Periodic semiconductor nano-structures for the enhanced photovoltaic devices

Abstract

The photovoltaic devices which convert the solar energy to the electrons or chemical materials become very important clean energy devices due to the environmental pollution from the fossil energy. The Dye-sensitized Solar cell (DSSC) which generates the electron-hole pairs using solar light and photoelectrochemical cell (PEC), one of the promising clean energy solar cells for capturing and storing solar energy by splitting water into a hydrogen and oxygen gas have received extensive attention because of high performance and low price.
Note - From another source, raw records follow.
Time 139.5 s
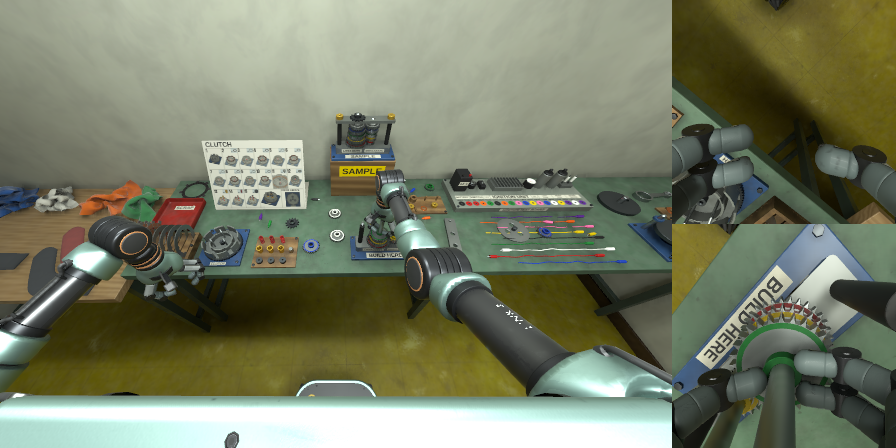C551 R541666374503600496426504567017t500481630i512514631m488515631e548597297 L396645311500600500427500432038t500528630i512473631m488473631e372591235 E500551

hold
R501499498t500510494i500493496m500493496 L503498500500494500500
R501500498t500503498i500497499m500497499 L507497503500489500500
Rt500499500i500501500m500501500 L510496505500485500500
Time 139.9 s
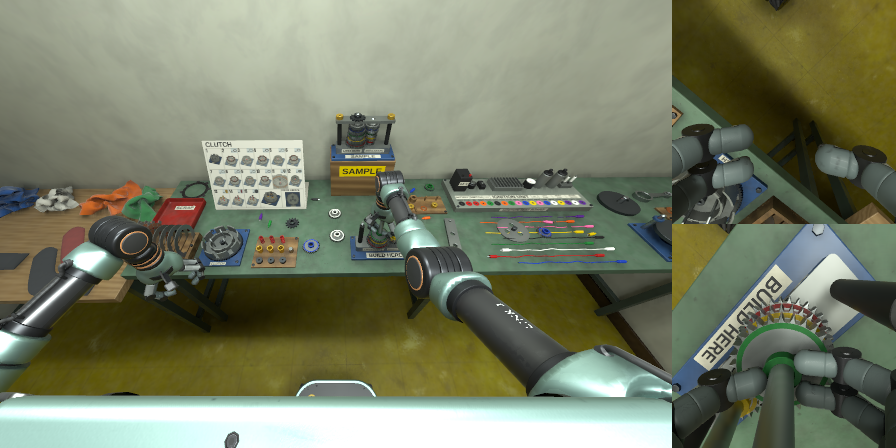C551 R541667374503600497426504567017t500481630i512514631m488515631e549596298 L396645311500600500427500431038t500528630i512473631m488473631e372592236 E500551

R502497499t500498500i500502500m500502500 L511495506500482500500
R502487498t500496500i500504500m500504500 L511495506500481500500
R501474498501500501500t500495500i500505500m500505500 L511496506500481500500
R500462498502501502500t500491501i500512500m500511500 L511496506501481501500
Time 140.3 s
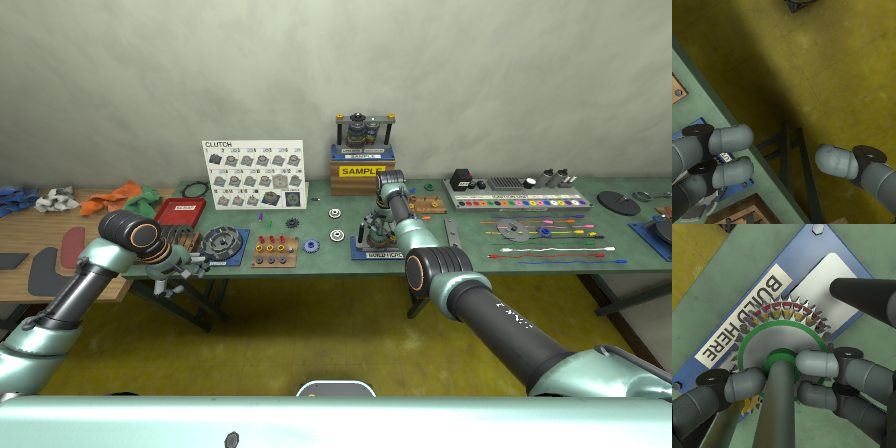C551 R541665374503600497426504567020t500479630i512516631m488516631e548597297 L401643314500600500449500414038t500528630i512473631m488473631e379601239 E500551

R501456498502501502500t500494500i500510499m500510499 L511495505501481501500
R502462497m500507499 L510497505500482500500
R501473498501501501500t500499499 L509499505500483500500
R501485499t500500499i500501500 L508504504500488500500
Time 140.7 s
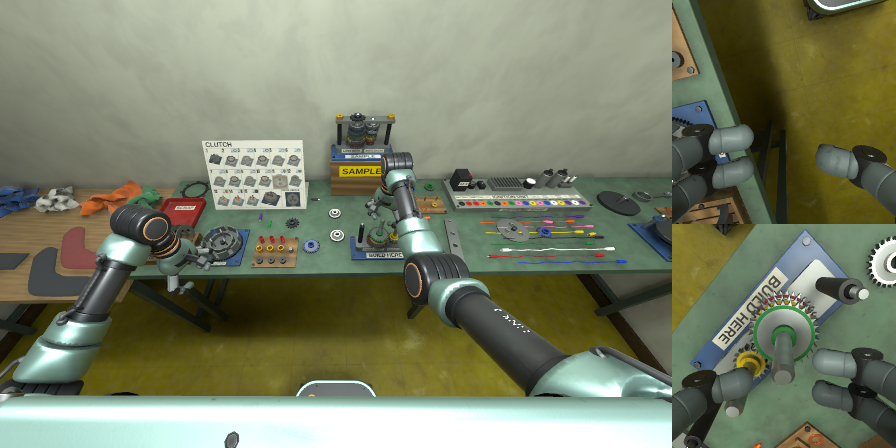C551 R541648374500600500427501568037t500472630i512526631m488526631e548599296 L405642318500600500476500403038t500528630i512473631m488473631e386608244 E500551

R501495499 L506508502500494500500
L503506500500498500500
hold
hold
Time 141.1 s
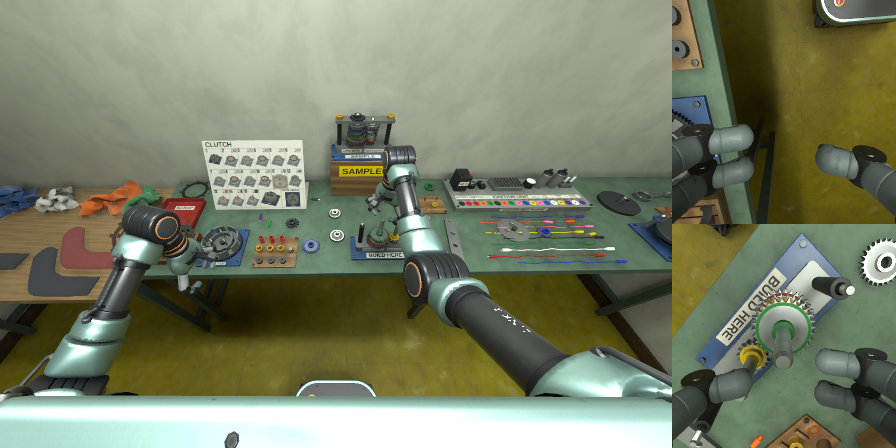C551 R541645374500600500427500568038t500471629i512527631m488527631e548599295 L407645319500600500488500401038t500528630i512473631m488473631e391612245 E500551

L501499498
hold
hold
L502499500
Enhancing optical property is the one of the fascinate strategy for the increasing the properties of photovoltaic devices. Interference lithography (IL) is a very convenient and fast method to fabricate the two/threedimensional polymer template in a submicrometer scale. By combining an IL technique and hydrothermal growth, the high crystalline periodic semiconductor nanowires such as ZnO, TiO2 and Fe2O3 can be fabricated. The 2D patterned semiconductor nanowires can be considered as a diffraction grating layer which can enhance the optical property for increasing the overall performance of photovoltaic devices such as DSSC and PEC. In this thesis, I studied on the synergetic effects of the IL technique and the hydrothermal growth method for enhancing the optical properties. The patterned nanowires with a subwavelength scale that act as the diffraction grating layer can increase the optical path in the photovoltaic devices. Especially, the absorption of visible wavelength of solar light (400nm ~ 800nm), a major source to generate the electron-hole pairs in the photovoltaic cells can be enhanced by the pattern nanowires. The outstanding properties of the 2D patterned nanowires suggest the great potential in energy-related devices such as DSSCs, PEC cells and sensor devices such as SERS.